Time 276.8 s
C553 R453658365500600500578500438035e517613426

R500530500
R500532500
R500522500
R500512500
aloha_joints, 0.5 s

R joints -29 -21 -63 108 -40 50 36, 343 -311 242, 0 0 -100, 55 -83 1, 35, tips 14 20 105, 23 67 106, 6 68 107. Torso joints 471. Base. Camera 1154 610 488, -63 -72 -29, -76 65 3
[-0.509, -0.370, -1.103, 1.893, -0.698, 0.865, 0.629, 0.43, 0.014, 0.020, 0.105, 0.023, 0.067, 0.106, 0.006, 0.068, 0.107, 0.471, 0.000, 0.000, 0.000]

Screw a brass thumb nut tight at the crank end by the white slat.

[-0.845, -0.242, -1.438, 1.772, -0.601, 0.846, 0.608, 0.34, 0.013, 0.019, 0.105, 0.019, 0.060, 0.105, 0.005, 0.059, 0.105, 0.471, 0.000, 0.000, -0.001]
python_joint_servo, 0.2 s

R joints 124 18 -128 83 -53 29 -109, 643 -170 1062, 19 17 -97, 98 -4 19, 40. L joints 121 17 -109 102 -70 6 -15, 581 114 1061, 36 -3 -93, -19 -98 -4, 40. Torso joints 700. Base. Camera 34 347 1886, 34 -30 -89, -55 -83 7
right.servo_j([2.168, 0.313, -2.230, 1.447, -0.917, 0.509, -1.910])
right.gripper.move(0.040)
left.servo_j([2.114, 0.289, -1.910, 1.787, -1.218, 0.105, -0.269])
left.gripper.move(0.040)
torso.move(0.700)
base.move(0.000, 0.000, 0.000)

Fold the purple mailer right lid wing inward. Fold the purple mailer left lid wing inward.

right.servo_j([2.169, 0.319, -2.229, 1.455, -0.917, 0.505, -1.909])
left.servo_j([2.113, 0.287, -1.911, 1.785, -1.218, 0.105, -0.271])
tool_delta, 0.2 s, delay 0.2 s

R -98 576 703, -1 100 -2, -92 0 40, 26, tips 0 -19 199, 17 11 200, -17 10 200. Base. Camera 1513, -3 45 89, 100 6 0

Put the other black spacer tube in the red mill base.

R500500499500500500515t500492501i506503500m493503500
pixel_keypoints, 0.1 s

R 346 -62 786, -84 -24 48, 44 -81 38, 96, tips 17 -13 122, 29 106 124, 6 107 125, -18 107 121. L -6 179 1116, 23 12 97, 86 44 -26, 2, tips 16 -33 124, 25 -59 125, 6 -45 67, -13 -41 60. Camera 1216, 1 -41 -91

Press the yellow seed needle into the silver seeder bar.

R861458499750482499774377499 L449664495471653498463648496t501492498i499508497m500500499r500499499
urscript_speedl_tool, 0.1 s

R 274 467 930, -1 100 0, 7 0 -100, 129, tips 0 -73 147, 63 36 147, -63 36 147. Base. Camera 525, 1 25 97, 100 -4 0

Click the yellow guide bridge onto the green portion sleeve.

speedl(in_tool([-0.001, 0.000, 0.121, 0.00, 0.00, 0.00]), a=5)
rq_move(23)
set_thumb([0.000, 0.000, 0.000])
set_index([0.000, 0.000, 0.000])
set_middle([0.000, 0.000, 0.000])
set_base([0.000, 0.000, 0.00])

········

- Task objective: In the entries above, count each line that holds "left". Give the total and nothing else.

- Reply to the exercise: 4